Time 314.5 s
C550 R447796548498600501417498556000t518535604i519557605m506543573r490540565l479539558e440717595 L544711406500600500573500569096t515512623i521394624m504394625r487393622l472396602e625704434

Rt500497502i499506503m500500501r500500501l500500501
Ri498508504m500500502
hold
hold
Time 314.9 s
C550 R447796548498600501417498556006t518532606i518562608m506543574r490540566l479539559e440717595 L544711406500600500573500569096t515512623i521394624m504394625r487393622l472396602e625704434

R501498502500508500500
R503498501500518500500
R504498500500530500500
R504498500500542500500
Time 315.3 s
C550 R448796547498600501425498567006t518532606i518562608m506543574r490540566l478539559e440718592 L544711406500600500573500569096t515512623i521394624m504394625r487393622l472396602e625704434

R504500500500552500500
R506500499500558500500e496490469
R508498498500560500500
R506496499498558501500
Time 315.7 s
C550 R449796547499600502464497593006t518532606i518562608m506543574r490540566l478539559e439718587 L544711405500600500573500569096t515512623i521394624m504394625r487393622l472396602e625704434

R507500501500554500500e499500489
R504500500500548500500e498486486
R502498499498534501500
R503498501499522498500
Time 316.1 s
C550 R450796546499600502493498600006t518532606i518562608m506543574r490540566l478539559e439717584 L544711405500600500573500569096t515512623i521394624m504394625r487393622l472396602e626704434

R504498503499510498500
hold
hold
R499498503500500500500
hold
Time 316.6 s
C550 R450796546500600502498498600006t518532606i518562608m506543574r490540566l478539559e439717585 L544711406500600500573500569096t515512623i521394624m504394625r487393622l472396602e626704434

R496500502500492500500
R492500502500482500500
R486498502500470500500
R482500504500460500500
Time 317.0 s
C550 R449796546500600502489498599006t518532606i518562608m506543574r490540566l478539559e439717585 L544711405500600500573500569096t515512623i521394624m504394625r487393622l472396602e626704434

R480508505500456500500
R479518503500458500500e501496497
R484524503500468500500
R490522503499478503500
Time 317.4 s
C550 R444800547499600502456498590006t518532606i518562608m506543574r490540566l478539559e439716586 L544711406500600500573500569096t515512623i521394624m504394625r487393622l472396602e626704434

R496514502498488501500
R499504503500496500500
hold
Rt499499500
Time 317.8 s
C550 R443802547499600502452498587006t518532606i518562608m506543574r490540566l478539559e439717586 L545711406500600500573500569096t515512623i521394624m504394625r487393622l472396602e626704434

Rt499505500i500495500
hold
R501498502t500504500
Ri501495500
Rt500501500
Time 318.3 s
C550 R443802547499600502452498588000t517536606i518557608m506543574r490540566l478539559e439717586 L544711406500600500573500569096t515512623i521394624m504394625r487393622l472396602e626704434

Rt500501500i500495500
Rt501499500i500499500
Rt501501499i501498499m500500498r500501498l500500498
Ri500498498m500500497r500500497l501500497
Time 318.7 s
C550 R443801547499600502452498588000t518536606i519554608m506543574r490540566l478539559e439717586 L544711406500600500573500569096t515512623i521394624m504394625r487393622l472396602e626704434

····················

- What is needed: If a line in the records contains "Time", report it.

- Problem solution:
Time 314.5 s
Time 314.9 s
Time 315.3 s
Time 315.7 s
Time 316.1 s
Time 316.6 s
Time 317.0 s
Time 317.4 s
Time 317.8 s
Time 318.3 s
Time 318.7 s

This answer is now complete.